Prediction of Polymer Solubility Using Quality Datasets | AIChE

Prediction of Polymer Solubility Using Quality Datasets

Polymers are large molecules of many repeating units and their high strength-to-weight ratio makes them versatile and appealing to many industries, including food and drink packaging, medical equipment, furniture, construction, and travel. Although plastic is crucial to these industries and more, the majority of plastic generated becomes waste at the end of life. According to the US Environmental Protection Agency, only 8.7 percent of plastic generated in the US was recycled in 2018–but while higher rates of mechanical recycling is ideal, it is much less feasible than the recycling of other materials. Every time plastic is recycled, the polymer chain becomes shorter, losing strength and durability. To resolve this, chemical recycling can depolymerize the plastic to its monomer form for repolymerization, attaining the same quality as a virgin polymer. For chemical recycling, the polymer must first be dissolved in a solvent. However, since polymers are large and complex molecules, predicting which solvents can be used is challenging. Many factors such as polymer and solvent functional groups, polarity, boiling/melting point, and molecular weight impact solubility.

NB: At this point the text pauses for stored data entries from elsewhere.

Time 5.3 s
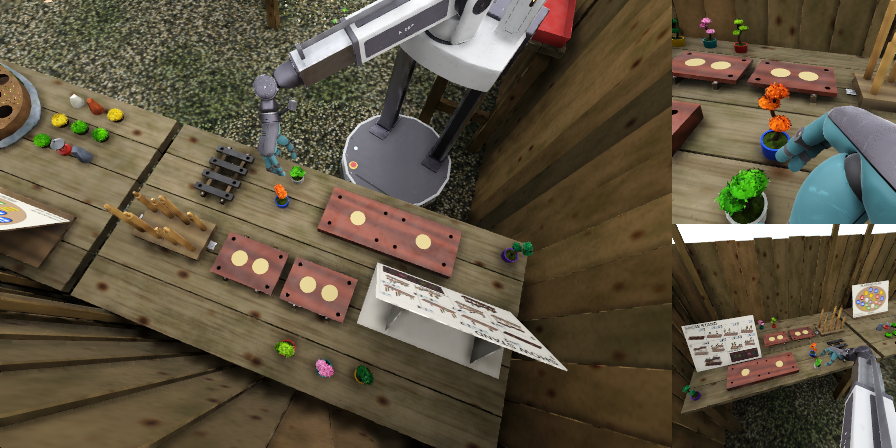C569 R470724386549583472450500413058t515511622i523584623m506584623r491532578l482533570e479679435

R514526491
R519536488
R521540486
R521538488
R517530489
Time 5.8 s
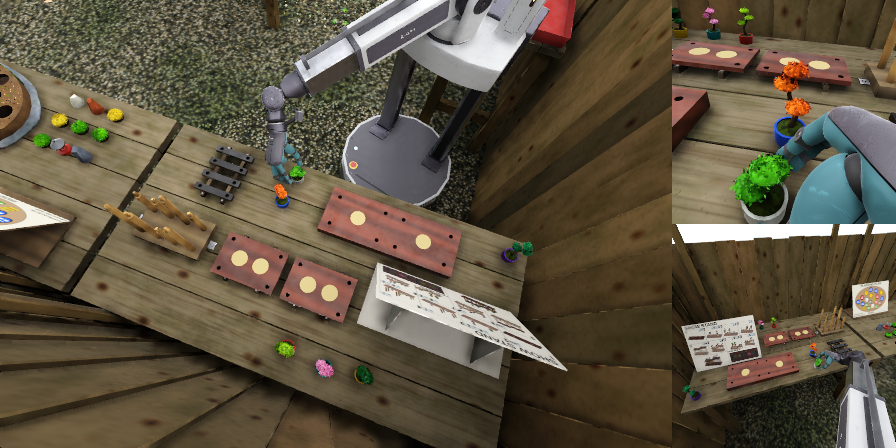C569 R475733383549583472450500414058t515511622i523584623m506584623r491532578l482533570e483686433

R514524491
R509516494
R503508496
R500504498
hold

To better predict polymer solubility without experimentally testing a polymer in every possible solvent, machine learning can be implemented. However, machine learning models are only as good as the quality of data they are trained on. In this work, I compare a high-quality dataset collected at Georgia Tech to a lower quality one consisting of literature data to discover mismatches in the solubility classifications. The objective is to identify likely inaccurate classifications within the low-quality dataset in comparison to the high-quality experimental dataset and determine if adding certain data or correcting mismatches improves the performance of machine learning models trained on the low-quality dataset. The experimental data contains 176 unique polymer-solvent combinations across room, cold, and hot temperatures, while the literature dataset does not specify temperature. I analyzed whether mismatches occur more frequently for polymer/solvent pairs listed in the literature dataset as insoluble or soluble and whether more mismatches were at hot or cold temperatures. I found that there were more instances, about 6% of the data points, where the literature data labeled the polymer as soluble where it was found to be completely insoluble in the same solvent across all temperature ranges by the experimental data. This analysis is being used to prioritize the experiments to perform to improve the data set and thus improve the quality of the machine learning predictions.